ParcoursVis: Visualization of Electronic Health Record Sequences at Scale
Ambre Assor, Mickael Sereno, and Jean-Daniel Fekete

TL;DR
ParcoursVis is a scalable visualization tool for electronic health record sequences that enables interactive exploration of millions of patient records through progressive aggregation and approximation techniques.
Contribution
It introduces a progressive aggregation algorithm that allows interactive visualization of large-scale EHR sequences, surpassing existing tools in scalability and efficiency.
Findings
Supports visualization of millions of patient sequences
Achieves fast convergence and visual stability
Enables discovery of rare medical conditions
Abstract
We present ParcoursVis, an open-source Progressive Visual Analytics tool designed to explore aggregated electronic health record sequences of patients at scale.
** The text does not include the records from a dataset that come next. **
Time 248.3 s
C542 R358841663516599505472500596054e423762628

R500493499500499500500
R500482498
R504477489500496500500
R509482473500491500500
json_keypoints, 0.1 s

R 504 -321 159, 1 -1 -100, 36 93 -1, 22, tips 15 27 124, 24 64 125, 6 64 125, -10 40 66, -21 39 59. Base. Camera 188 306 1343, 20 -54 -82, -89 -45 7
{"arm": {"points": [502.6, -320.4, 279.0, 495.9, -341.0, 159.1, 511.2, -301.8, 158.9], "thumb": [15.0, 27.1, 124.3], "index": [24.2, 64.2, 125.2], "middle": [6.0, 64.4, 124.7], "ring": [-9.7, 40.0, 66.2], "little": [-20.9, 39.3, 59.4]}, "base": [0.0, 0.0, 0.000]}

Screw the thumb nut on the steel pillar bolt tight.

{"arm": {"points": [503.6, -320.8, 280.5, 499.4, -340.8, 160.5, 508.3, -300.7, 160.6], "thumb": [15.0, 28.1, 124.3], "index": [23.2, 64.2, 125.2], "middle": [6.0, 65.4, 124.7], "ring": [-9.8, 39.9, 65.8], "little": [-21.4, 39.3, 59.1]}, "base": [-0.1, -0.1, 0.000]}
Existing tools are limited to about 20k patients that they can process fast enough to remain interactive, under human latency limits. They need to process the whole dataset before showing the visualization, taking a time proportional to the data size. Yet, managing large datasets allows for discovering rare medical conditions and unexpected patient pathways, contributing to improving treatments. To overcome this limitation, ParcoursVis relies on a progressive aggregation algorithm that quickly computes an approximate initial result, visualized as an Icicle tree, and improves it iteratively, until the whole computation is done. With its architecture, ParcoursVis remains interactive while visualizing the sequences of millions of…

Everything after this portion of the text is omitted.